#!/usr/bin/env python
# coding: utf-8

# # Fancy Indexing

# The previous chapters discussed how to access and modify portions of arrays using simple indices (e.g., `arr[0]`), slices (e.g., `arr[:5]`), and Boolean masks (e.g., `arr[arr > 0]`).
# In this chapter, we'll look at another style of array indexing, known as *fancy* or *vectorized* indexing, in which we pass arrays of indices in place of single scalars.
# This allows us to very quickly access and modify complicated subsets of an array's values.

# ## Exploring Fancy Indexing
# 
# Fancy indexing is conceptually simple: it means passing an array of indices to access multiple array elements at once.
# For example, consider the following array:

# In[1]:


import numpy as np
rng = np.random.default_rng(seed=1701)

x = rng.integers(100, size=10)
print(x)


# Suppose we want to access three different elements. We could do it like this:

# In[2]:


[x[3], x[7], x[2]]


# Alternatively, we can pass a single list or array of indices to obtain the same result:

# In[3]:


ind = [3, 7, 4]
x[ind]


# When using arrays of indices, the shape of the result reflects the shape of the *index arrays* rather than the shape of the *array being indexed*:

# In[4]:


ind = np.array([[3, 7],
                [4, 5]])
x[ind]


# Fancy indexing also works in multiple dimensions. Consider the following array:

# In[5]:


X = np.arange(12).reshape((3, 4))
X


# Like with standard indexing, the first index refers to the row, and the second to the column:

# In[6]:


row = np.array([0, 1, 2])
col = np.array([2, 1, 3])
X[row, col]


# Notice that the first value in the result is `X[0, 2]`, the second is `X[1, 1]`, and the third is `X[2, 3]`.
# The pairing of indices in fancy indexing follows all the broadcasting rules that were mentioned in [Computation on Arrays: Broadcasting](02.05-Computation-on-arrays-broadcasting.ipynb).
# So, for example, if we combine a column vector and a row vector within the indices, we get a two-dimensional result:

# In[7]:


X[row[:, np.newaxis], col]


# Here, each row value is matched with each column vector, exactly as we saw in broadcasting of arithmetic operations.
# For example:

# In[8]:


row[:, np.newaxis] * col


# It is always important to remember with fancy indexing that the return value reflects the *broadcasted shape of the indices*, rather than the shape of the array being indexed.

# ## Combined Indexing
# 
# For even more powerful operations, fancy indexing can be combined with the other indexing schemes we've seen.

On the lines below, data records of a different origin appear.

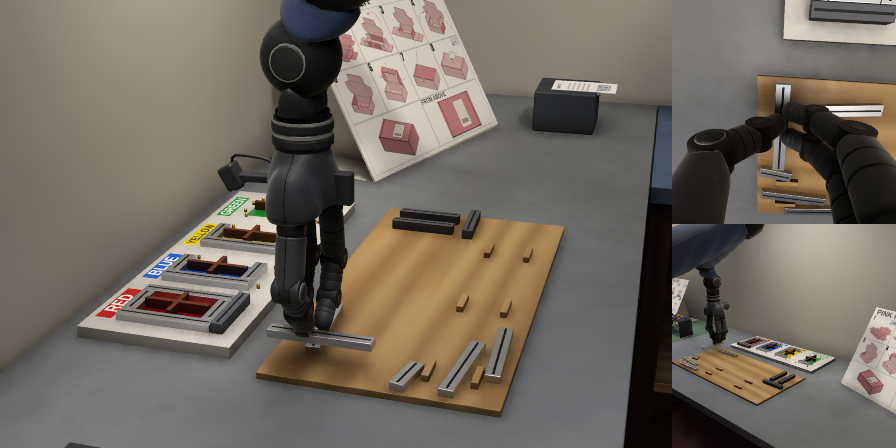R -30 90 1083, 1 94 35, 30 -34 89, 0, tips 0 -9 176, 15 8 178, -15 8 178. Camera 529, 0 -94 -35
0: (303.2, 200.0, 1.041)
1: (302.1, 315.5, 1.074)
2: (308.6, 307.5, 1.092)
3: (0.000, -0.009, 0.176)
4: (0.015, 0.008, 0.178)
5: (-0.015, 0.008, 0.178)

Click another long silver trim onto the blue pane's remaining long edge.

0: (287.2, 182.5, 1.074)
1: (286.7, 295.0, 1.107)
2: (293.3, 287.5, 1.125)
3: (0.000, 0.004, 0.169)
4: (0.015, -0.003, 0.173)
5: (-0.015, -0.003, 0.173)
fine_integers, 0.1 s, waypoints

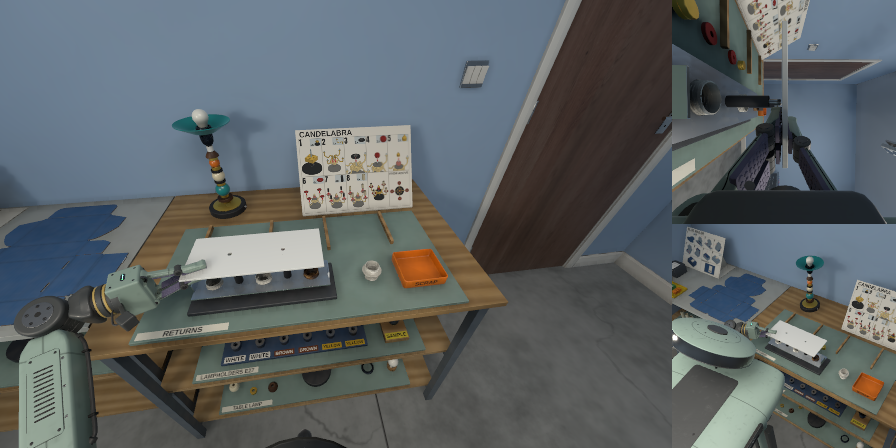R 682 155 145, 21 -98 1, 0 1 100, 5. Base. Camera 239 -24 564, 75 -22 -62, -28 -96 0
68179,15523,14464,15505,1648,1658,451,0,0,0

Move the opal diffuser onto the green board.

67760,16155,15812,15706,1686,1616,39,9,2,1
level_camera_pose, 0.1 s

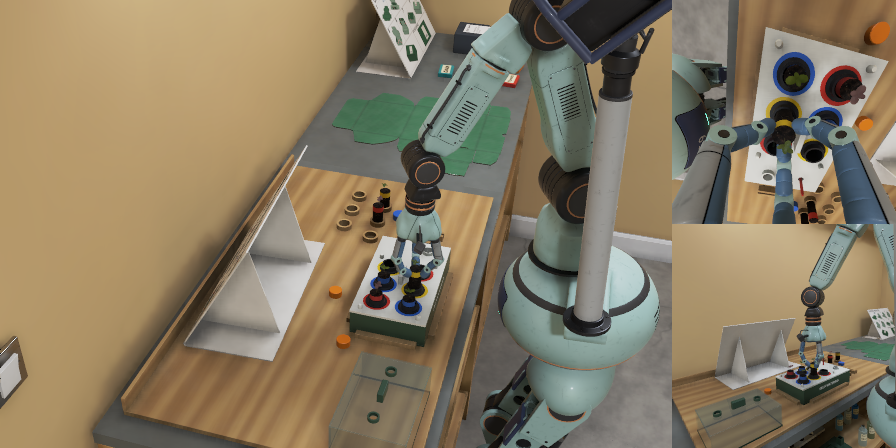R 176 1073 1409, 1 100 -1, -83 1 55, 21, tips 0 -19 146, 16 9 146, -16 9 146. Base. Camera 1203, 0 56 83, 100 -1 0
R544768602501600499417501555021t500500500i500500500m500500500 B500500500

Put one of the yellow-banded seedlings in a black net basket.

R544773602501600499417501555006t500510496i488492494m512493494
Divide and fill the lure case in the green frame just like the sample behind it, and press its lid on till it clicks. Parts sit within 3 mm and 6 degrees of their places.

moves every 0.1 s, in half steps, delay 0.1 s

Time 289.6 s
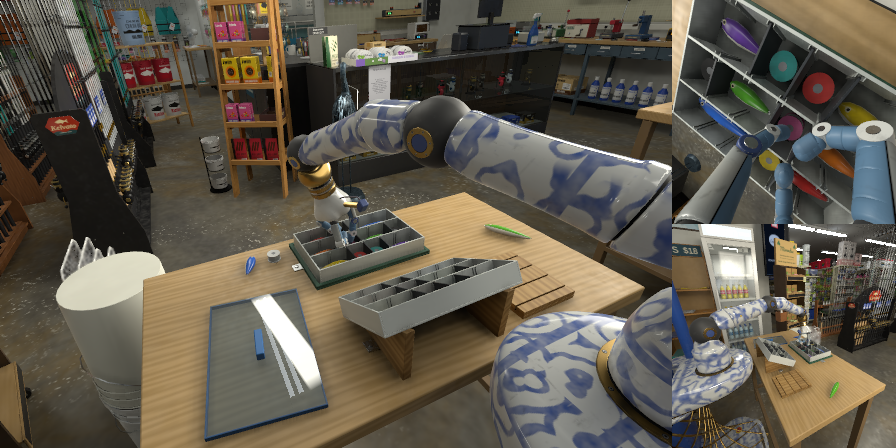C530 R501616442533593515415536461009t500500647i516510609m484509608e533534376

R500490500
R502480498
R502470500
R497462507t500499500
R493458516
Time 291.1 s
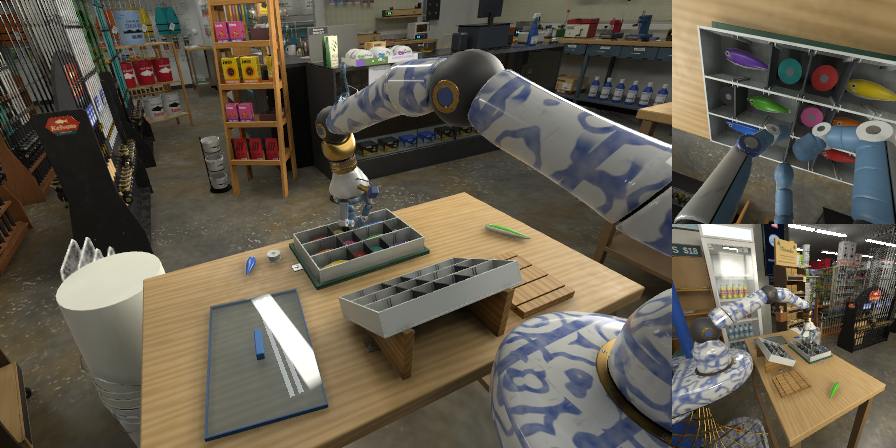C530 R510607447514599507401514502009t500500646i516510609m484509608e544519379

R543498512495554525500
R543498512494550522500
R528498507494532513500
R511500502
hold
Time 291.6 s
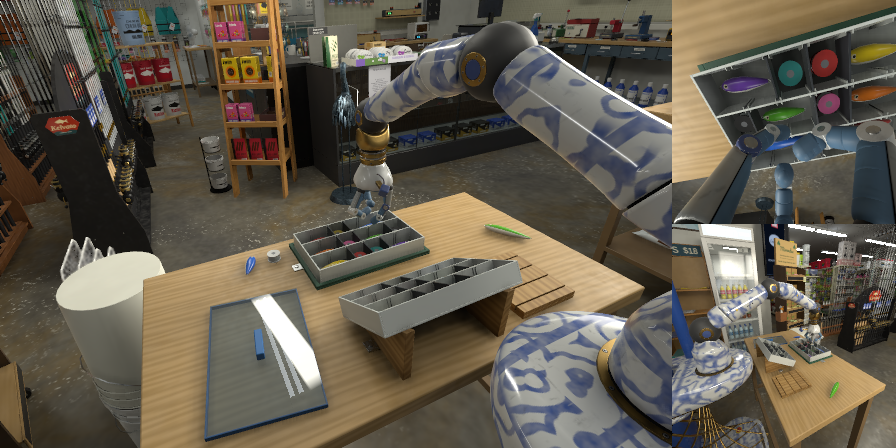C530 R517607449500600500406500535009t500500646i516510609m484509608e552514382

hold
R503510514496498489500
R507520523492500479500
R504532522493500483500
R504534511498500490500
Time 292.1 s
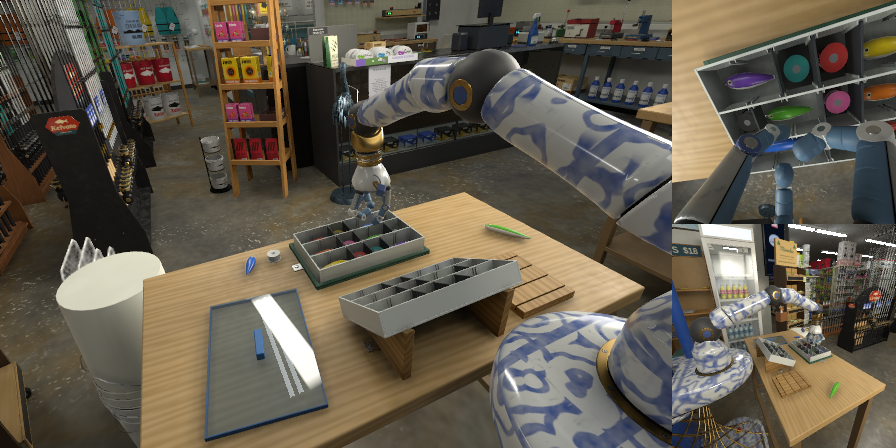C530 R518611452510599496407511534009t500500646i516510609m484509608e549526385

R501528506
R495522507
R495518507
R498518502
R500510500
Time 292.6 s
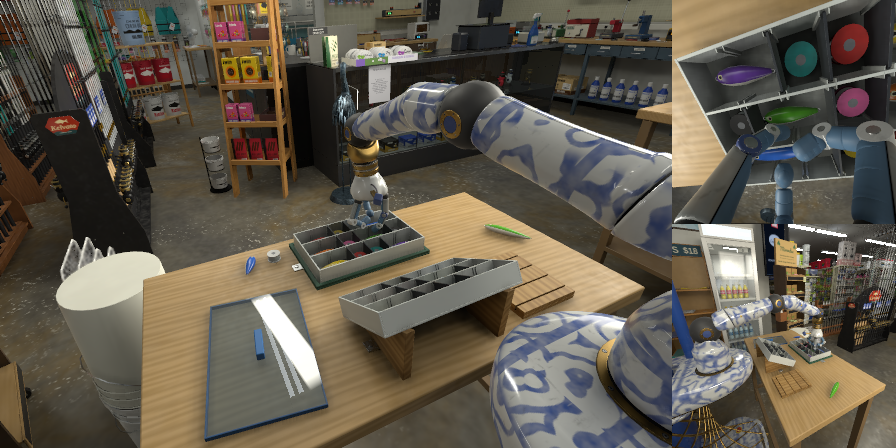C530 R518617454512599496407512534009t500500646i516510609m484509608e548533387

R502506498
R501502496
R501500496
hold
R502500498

For example, given the array `X`:

# In[9]:


print(X)


# We can combine fancy and simple indices:

# In[10]:


X[2, [2, 0, 1]]


# We can also combine fancy indexing with slicing:

# In[11]:


X[1:, [2, 0, 1]]


# And we can combine fancy indexing with masking:

# In[12]:


mask = np.array([True, False, True, False])
X[row[:, np.newaxis], mask]


# All of these indexing options combined lead to a very flexible set of operations for efficiently accessing and modifying array values.

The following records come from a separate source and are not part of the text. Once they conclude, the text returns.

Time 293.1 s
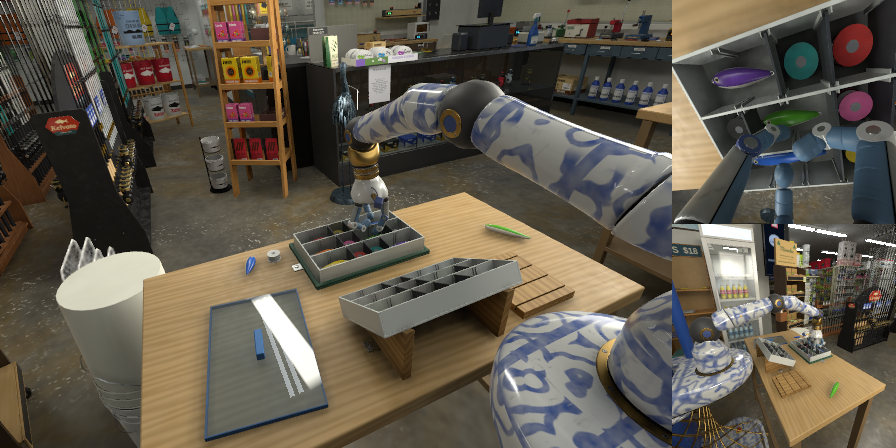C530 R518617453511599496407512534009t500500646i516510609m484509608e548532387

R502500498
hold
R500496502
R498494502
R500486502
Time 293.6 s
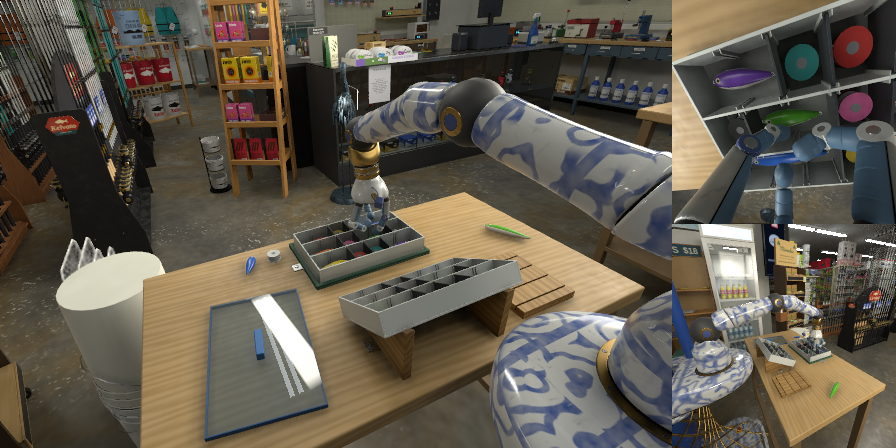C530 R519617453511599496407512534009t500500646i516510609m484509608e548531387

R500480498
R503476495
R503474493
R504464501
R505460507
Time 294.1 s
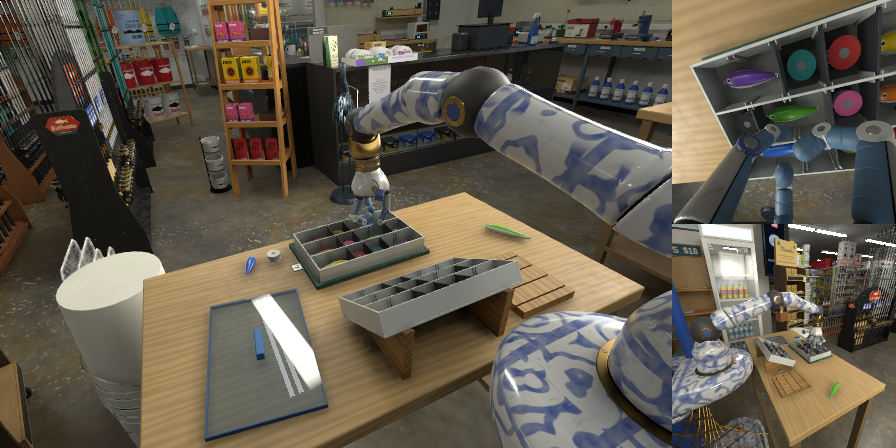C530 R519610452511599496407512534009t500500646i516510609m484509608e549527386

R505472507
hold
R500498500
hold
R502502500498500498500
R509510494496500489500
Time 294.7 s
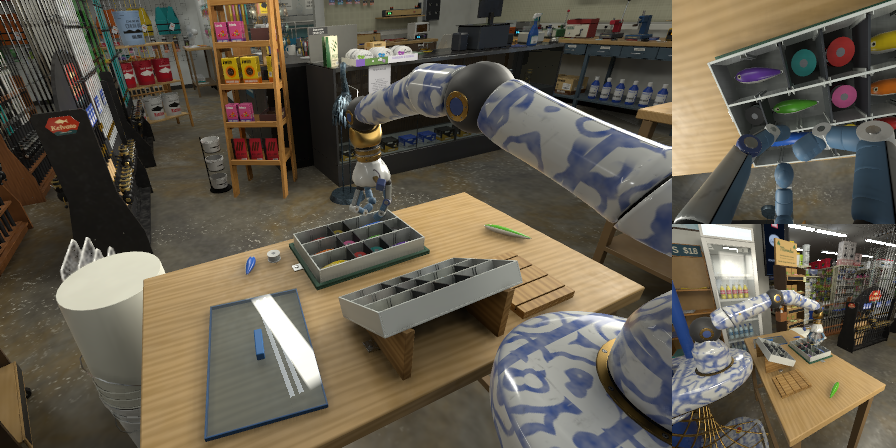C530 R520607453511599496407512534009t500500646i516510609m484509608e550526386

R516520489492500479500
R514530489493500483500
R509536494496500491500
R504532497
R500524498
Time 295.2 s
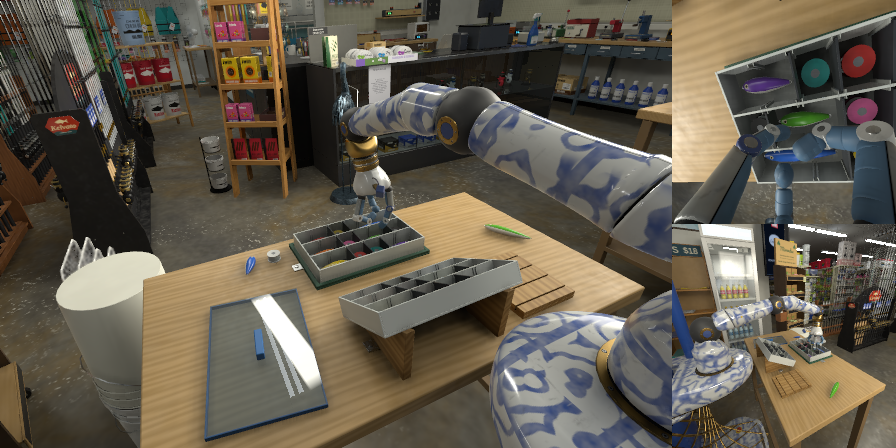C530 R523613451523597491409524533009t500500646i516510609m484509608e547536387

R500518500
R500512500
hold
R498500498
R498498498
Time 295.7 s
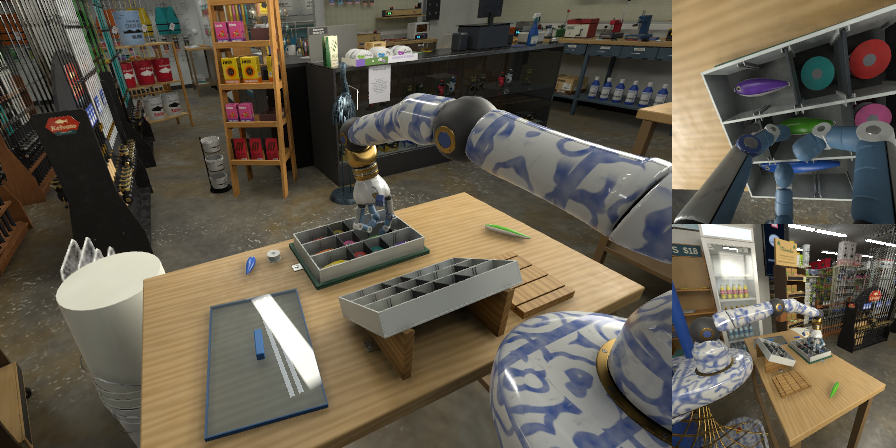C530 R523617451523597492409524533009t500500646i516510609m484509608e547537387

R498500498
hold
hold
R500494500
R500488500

# ## Example: Selecting Random Points
# 
# One common use of fancy indexing is the selection of subsets of rows from a matrix.
# For example, we might have an $N$ by $D$ matrix representing $N$ points in $D$ dimensions, such as the following points drawn from a two-dimensional normal distribution:

# In[13]:


mean = [0, 0]
cov = [[1, 2],
       [2, 5]]
X = rng.multivariate_normal(mean, cov, 100)
X.shape


# Using the plotting tools we will discuss in [Introduction to Matplotlib](04.00-Introduction-To-Matplotlib.ipynb), we can visualize these points as a scatter plot (see the following figure):

# In[14]:


get_ipython().run_line_magic('matplotlib', 'inline')
import matplotlib.pyplot as plt
plt.style.use('seaborn-whitegrid')

plt.scatter(X[:, 0], X[:, 1]);


# Let's use fancy indexing to select 20 random points. We'll do this by first choosing 20 random indices with no repeats, and using these indices to select a portion of the original array:

# In[15]:


indices = np.random.choice(X.shape[0], 20, replace=False)
indices


# In[16]:


selection = X[indices]  # fancy indexing here
selection.shape


# Now to see which points were selected, let's overplot large circles at the locations of the selected points (see the following figure):

# In[17]:


plt.scatter(X[:, 0], X[:, 1], alpha=0.3)
plt.scatter(selection[:, 0], selection[:, 1],
            facecolor='none', edgecolor='black', s=200);


# This sort of strategy is often used to quickly partition datasets, as is often needed in train/test splitting for validation of statistical models (see [Hyperparameters and Model Validation](05.03-Hyperparameters-and-Model-Validation.ipynb)), and in sampling approaches to answering statistical questions.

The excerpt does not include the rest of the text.